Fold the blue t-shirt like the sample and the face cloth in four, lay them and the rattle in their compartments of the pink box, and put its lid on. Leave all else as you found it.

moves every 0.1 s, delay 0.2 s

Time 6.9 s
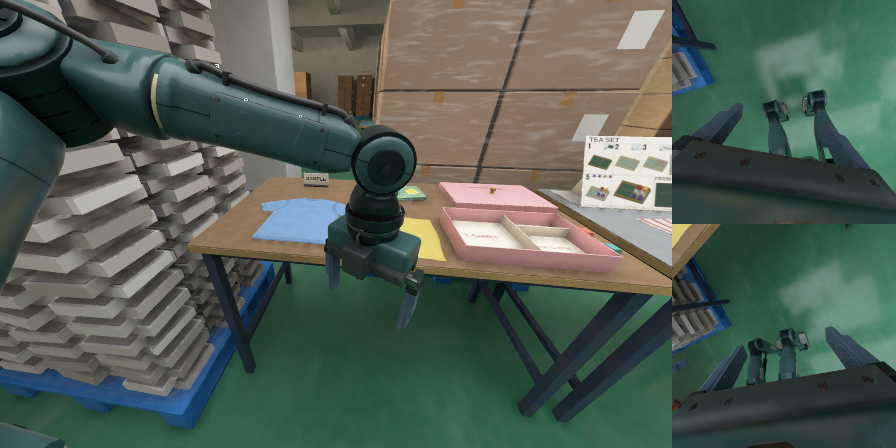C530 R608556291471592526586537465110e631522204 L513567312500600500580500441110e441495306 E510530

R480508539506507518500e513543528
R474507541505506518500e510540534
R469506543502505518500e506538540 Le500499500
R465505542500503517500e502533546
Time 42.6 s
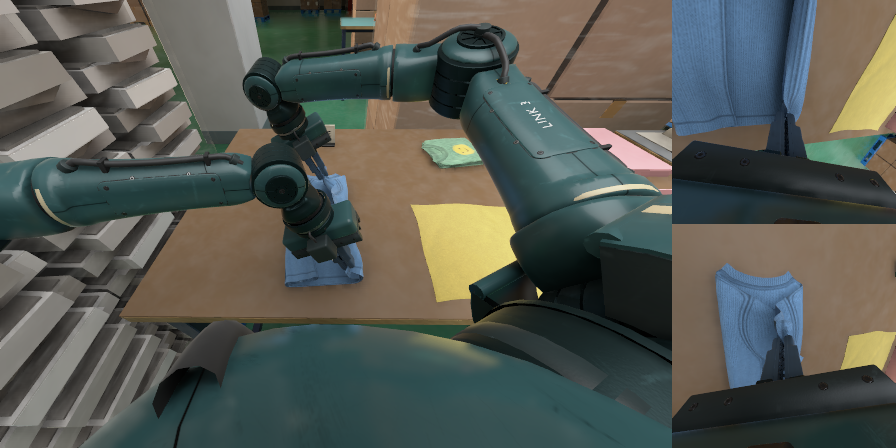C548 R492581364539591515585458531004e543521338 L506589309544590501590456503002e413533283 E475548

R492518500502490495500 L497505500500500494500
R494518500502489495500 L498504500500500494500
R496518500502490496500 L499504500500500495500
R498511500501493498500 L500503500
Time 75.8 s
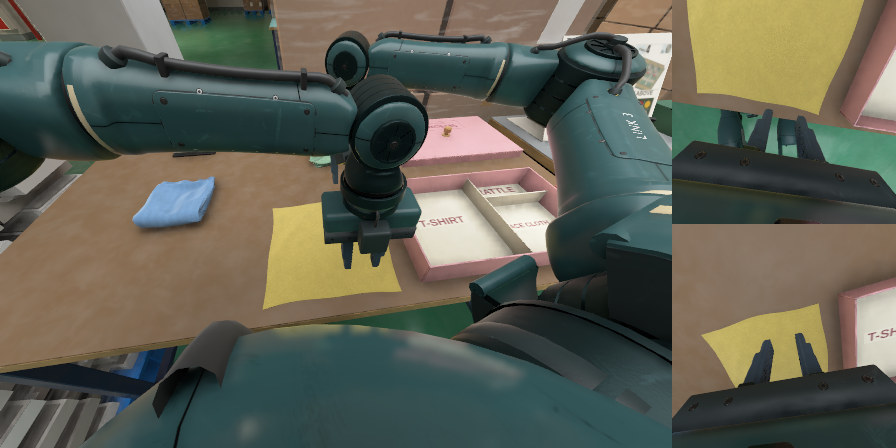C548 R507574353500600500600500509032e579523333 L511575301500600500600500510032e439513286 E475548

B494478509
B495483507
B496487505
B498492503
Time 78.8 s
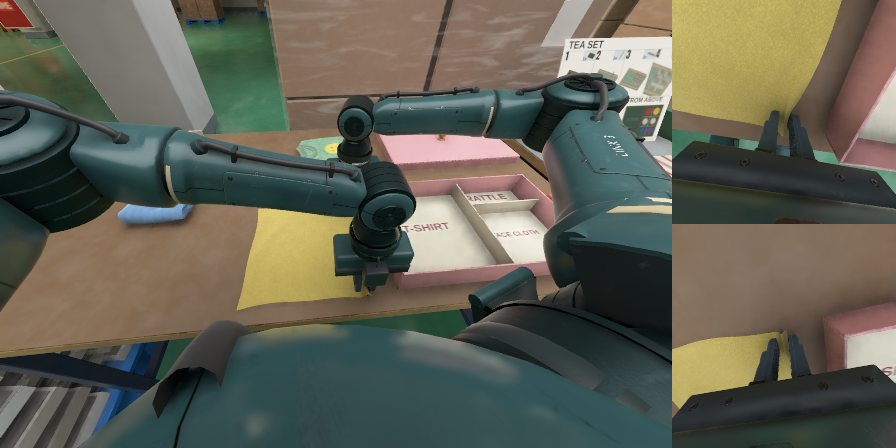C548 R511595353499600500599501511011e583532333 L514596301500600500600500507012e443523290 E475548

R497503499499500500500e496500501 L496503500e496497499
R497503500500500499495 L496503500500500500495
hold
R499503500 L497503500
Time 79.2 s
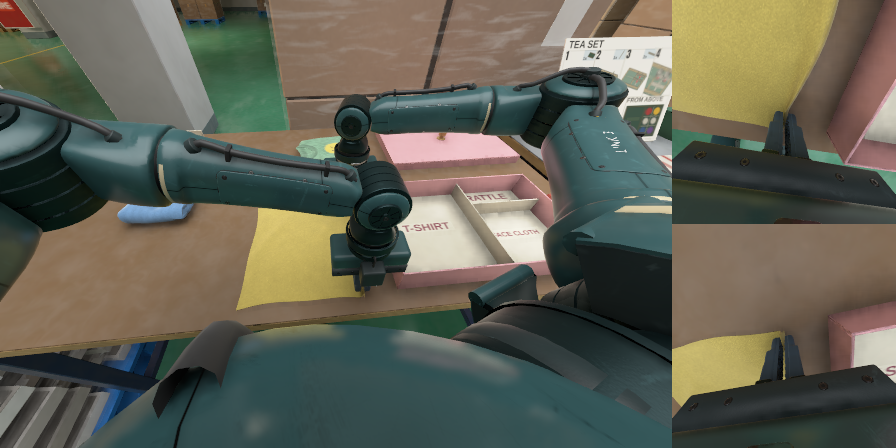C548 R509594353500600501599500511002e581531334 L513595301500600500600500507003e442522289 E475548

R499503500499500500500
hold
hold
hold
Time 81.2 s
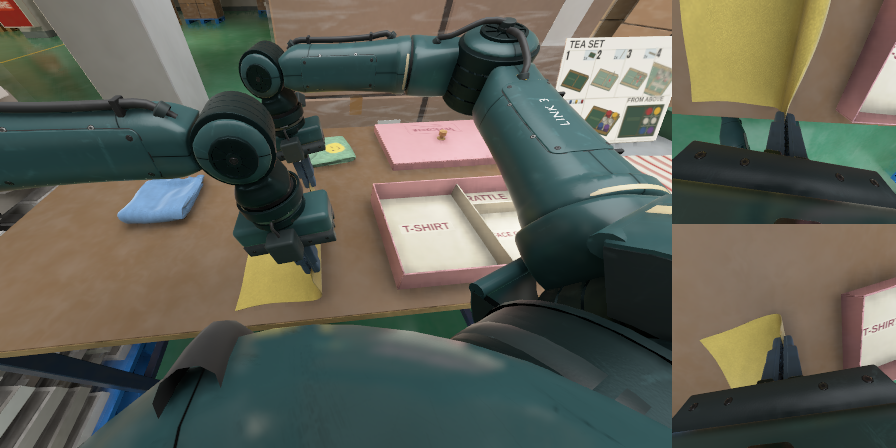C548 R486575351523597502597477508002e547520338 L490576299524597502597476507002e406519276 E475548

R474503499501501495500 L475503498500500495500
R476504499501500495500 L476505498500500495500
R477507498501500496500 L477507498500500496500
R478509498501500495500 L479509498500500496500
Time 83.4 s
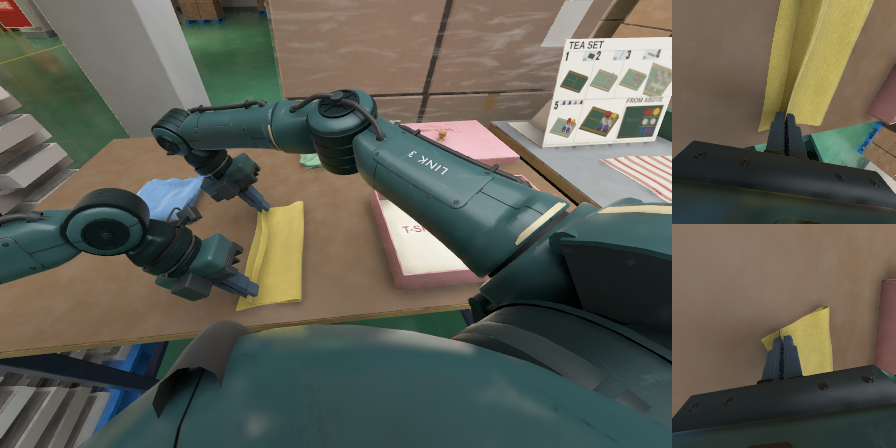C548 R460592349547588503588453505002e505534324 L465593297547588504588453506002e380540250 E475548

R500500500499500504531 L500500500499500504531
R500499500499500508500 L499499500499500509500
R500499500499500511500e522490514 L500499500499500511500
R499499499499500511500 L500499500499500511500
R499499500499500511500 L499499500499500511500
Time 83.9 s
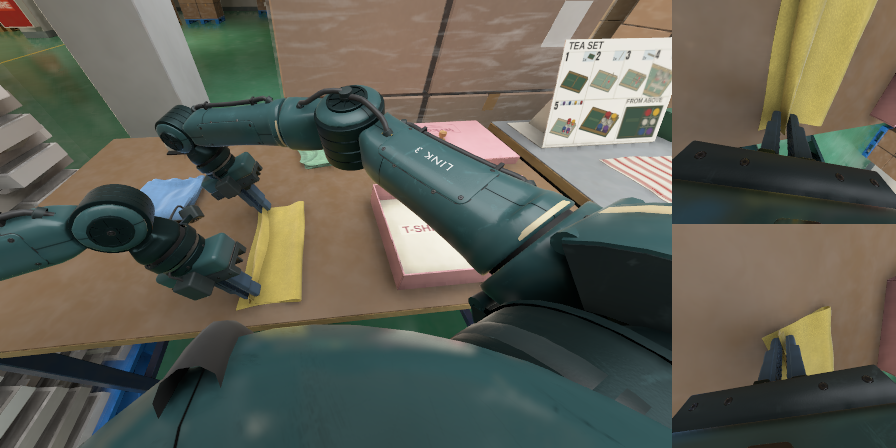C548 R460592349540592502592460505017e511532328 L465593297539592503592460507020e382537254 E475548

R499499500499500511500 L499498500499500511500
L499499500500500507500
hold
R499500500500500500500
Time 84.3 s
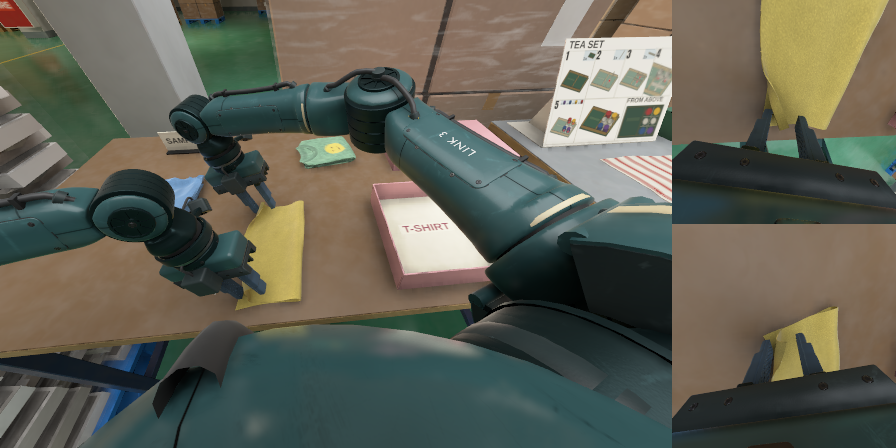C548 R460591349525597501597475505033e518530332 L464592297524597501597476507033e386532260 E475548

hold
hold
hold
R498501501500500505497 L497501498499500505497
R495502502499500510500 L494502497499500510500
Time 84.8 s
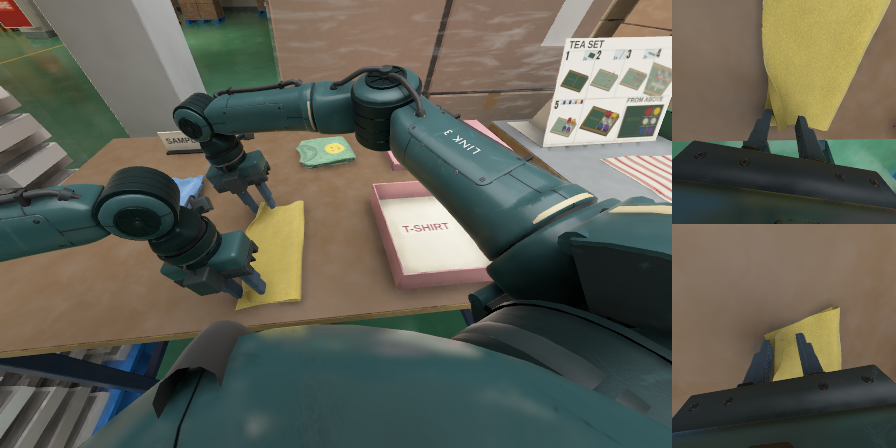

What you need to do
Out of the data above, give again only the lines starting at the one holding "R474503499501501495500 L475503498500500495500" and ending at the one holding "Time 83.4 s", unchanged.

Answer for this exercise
R474503499501501495500 L475503498500500495500
R476504499501500495500 L476505498500500495500
R477507498501500496500 L477507498500500496500
R478509498501500495500 L479509498500500496500
Time 83.4 s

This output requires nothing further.